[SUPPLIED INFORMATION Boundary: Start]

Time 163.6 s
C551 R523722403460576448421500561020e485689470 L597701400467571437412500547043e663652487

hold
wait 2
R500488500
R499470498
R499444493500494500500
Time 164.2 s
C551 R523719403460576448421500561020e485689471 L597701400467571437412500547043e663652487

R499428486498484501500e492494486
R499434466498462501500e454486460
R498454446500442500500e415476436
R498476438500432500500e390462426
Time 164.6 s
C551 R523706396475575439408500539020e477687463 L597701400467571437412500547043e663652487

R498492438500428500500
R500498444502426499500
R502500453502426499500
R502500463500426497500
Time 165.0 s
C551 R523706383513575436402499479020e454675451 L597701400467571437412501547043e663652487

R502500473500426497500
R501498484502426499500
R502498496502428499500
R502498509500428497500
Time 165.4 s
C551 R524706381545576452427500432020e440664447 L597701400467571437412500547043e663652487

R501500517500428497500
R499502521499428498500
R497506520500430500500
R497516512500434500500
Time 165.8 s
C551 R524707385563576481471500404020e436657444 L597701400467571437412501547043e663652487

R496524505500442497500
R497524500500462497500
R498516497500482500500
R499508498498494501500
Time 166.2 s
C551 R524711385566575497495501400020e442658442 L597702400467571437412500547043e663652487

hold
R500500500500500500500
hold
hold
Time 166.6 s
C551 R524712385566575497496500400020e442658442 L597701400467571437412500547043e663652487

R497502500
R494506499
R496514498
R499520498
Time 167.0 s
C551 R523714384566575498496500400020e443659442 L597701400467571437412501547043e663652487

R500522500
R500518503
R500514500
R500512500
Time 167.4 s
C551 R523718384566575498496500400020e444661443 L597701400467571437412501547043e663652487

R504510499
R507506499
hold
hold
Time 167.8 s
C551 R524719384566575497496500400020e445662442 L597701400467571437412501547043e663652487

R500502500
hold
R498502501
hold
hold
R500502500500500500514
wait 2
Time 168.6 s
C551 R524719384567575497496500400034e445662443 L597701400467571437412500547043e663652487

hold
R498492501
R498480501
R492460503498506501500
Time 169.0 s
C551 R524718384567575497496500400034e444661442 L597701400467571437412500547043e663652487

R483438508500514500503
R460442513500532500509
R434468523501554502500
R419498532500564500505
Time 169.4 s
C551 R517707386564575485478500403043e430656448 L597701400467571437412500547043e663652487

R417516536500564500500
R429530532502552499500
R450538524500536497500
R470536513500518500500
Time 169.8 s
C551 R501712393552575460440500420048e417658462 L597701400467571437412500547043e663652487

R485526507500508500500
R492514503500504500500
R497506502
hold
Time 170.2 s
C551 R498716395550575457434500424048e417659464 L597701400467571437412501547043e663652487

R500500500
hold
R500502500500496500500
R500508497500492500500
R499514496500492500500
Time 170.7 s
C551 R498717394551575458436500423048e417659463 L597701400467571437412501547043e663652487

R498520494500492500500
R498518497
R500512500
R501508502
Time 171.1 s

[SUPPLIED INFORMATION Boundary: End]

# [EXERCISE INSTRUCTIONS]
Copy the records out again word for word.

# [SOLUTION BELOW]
Time 163.6 s
C551 R523722403460576448421500561020e485689470 L597701400467571437412500547043e663652487

hold
wait 2
R500488500
R499470498
R499444493500494500500
Time 164.2 s
C551 R523719403460576448421500561020e485689471 L597701400467571437412500547043e663652487

R499428486498484501500e492494486
R499434466498462501500e454486460
R498454446500442500500e415476436
R498476438500432500500e390462426
Time 164.6 s
C551 R523706396475575439408500539020e477687463 L597701400467571437412500547043e663652487

R498492438500428500500
R500498444502426499500
R502500453502426499500
R502500463500426497500
Time 165.0 s
C551 R523706383513575436402499479020e454675451 L597701400467571437412501547043e663652487

R502500473500426497500
R501498484502426499500
R502498496502428499500
R502498509500428497500
Time 165.4 s
C551 R524706381545576452427500432020e440664447 L597701400467571437412500547043e663652487

R501500517500428497500
R499502521499428498500
R497506520500430500500
R497516512500434500500
Time 165.8 s
C551 R524707385563576481471500404020e436657444 L597701400467571437412501547043e663652487

R496524505500442497500
R497524500500462497500
R498516497500482500500
R499508498498494501500
Time 166.2 s
C551 R524711385566575497495501400020e442658442 L597702400467571437412500547043e663652487

hold
R500500500500500500500
hold
hold
Time 166.6 s
C551 R524712385566575497496500400020e442658442 L597701400467571437412500547043e663652487

R497502500
R494506499
R496514498
R499520498
Time 167.0 s
C551 R523714384566575498496500400020e443659442 L597701400467571437412501547043e663652487

R500522500
R500518503
R500514500
R500512500
Time 167.4 s
C551 R523718384566575498496500400020e444661443 L597701400467571437412501547043e663652487

R504510499
R507506499
hold
hold
Time 167.8 s
C551 R524719384566575497496500400020e445662442 L597701400467571437412501547043e663652487

R500502500
hold
R498502501
hold
hold
R500502500500500500514
wait 2
Time 168.6 s
C551 R524719384567575497496500400034e445662443 L597701400467571437412500547043e663652487

hold
R498492501
R498480501
R492460503498506501500
Time 169.0 s
C551 R524718384567575497496500400034e444661442 L597701400467571437412500547043e663652487

R483438508500514500503
R460442513500532500509
R434468523501554502500
R419498532500564500505
Time 169.4 s
C551 R517707386564575485478500403043e430656448 L597701400467571437412500547043e663652487

R417516536500564500500
R429530532502552499500
R450538524500536497500
R470536513500518500500
Time 169.8 s
C551 R501712393552575460440500420048e417658462 L597701400467571437412500547043e663652487

R485526507500508500500
R492514503500504500500
R497506502
hold
Time 170.2 s
C551 R498716395550575457434500424048e417659464 L597701400467571437412501547043e663652487

R500500500
hold
R500502500500496500500
R500508497500492500500
R499514496500492500500
Time 170.7 s
C551 R498717394551575458436500423048e417659463 L597701400467571437412501547043e663652487

R498520494500492500500
R498518497
R500512500
R501508502
Time 171.1 s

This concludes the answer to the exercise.